Wednesday, September 5, 2007

Kindergarten



My neighbor gave me this picture. I think she thought it could be a model for what my time today should be like. But, alas, there are a few differences between my life and this woman's life. First, there's her neat living room. Where are all the toys? The dust bunnies in the corner? The milk stains on the coffee table? Was she really able to get her house clean during those long, late-summer days when the kids were wrestling and throwing plastic food at each other? And of course, there's also her face. Doesn't she look serene? I, by contrast, am pale and blotchy from the epic crying fit I had in the car after the parents were ushered out of the classroom this morning.

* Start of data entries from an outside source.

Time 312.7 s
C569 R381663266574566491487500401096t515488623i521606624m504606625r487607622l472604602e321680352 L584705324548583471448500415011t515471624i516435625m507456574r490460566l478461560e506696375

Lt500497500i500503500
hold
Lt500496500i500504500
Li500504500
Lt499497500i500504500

The boys have left for kindergarten. Kindergarten. KINDERGARTEN. How did that happen? I remember when they were 2 months old and colicky. At five o'clock every night, they would commence screaming in an inconsolable, window-shattering way, and the only thing in the world that could stop it was driving over 55 mph. So Michael and I, on 3 or 4 hours of sleep, would put them in the car and drive to the mountains and back. The stress of the rush-hour drive was nothing in comparison to the sweet joy of silence. But when we returned, just as we were slowing down on the exit ramp, the screaming would begin again. It was as if they were saying, "You're not going to get any quiet for FIVE WHOLE YEARS."

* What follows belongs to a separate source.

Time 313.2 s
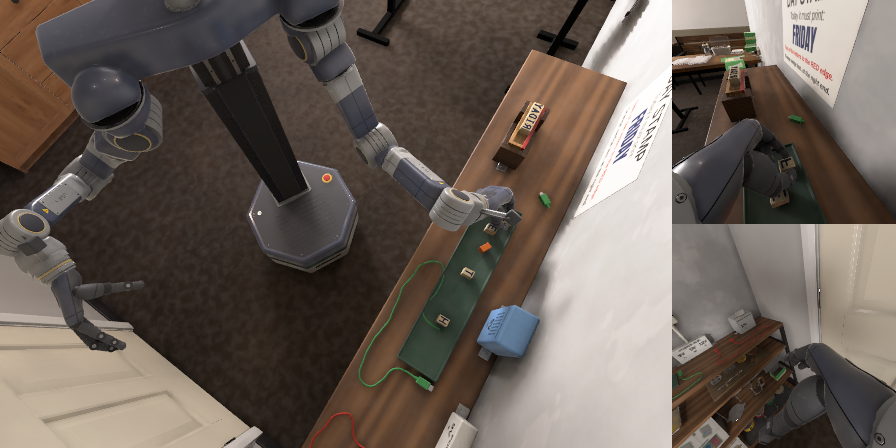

And here we are. It's so quiet in the house I can barely stand it. I guess I should feel some measure of success, because we've come a long way in the last few weeks. Green, in particular, was concerned about the whole big-kid school concept. When I told him last week that we were going to his kindergarten orientation on Thursday at 1 pm, he said, "I think I'm busy at that time." And I said, "Clear your calendar, kid. The real world's knocking."

Lucky for us, Green found something to get really excited about: lockers. Ever since Green was a toddler, he has loved doors. Sliding doors could entertain him for hours. But lockers! That's new! We did a little video of each of the kids, where I asked them a series of questions like "What do you want to be when you grow up?" and "What's your favorite food?" When I asked Green what he was most looking forward to about kindergarten, he didn't mention learning to read, or art class, or recess. He said he was most looking forward to having that locker. "Why?" I asked. And he answered, "Because I get to open it."

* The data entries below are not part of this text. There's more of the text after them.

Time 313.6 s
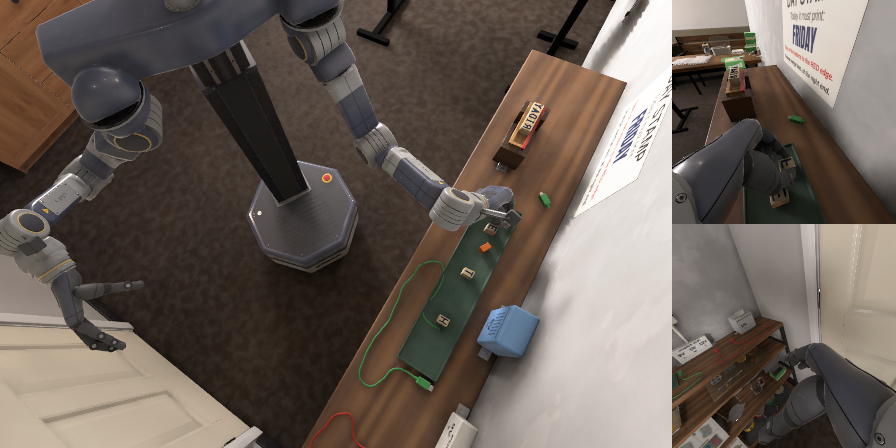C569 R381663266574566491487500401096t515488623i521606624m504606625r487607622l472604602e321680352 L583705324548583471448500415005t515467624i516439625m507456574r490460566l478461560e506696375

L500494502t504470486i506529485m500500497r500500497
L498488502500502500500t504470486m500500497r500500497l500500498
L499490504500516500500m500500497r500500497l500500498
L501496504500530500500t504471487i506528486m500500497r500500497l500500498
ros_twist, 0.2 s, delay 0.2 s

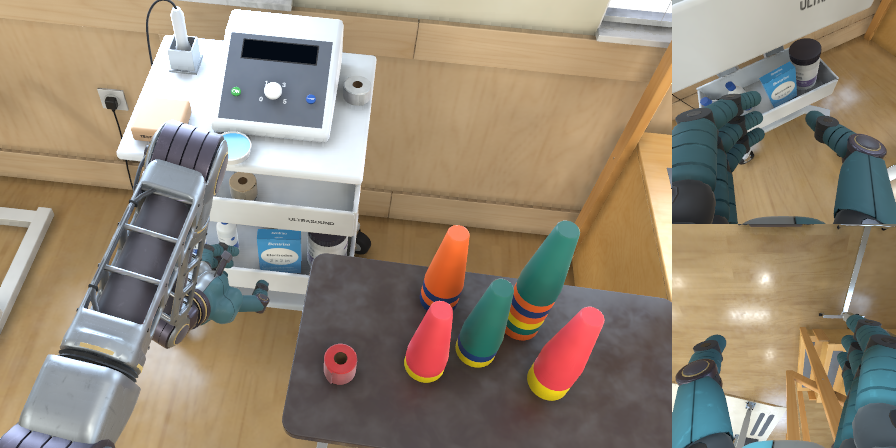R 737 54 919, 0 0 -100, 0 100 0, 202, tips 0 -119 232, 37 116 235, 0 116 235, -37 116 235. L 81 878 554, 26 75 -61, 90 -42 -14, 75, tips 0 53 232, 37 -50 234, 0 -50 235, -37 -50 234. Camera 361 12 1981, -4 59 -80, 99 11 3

Well, alright. Whatever works for you.

So they're off with their lockers, and I'm left trying to figure out what's making me so sad about this whole thing. Part of it is that my nest is empty. Michael said this morning, "But your nest will fill back up again at 3:00." That's certainly true. But the thing is, when they're not in my nest, I can't protect all of those fragile things about them: their enthusiasm, their silliness, their creativity, their joy. I have to let them protect themselves. And how can they do that when they can't even eat applesauce without spilling it down their fronts?

I know I'm not the only person going through this. After the post-drop off crying jag, Michael took me to the coffee shop to buy me a cream cheese danish. I find that it takes about 700 calories or so to soak up all those tears. While I was waiting, I must have looked pretty pathetic. A woman came up to me and asked, "Did you just take someone to kindergarten?" "Yes," I answered, and she smiled as if to say, "It's going to be OK." And I know it will. But for now, I have four hours to go before they come home. And I'm holding my breath.


3 comments:

Phthor Quiddity said...

I think the lady in the picture just kept the kid gates in place, and make her swanky living room a sanctuary for a smoke and a highball. Phthor's Mom used to have an all-white living room that we were forbidden to enter, or even scrutinize too closely -- like an upholstered Zen garden.

I clicked on the image of Blue and Green and have been wondering ever since what they were discussing so animatedly.

jennifer said...

My mom had gates up in the living room, too. She told me that it was to keep the dogs out, but hmmmm.....

I'm not sure what they were discussing at that moment. Blue and Green never shut up -- it's like one giant run-on sentence all day long. My guess that it had to do with a) farts or b) lockers or c)how much they have matured since they went to the "little kid school" two weeks ago.

Phthor Quiddity said...

All valid concerns. Actually, that sounds like a typical episode of the McLaughlin Group.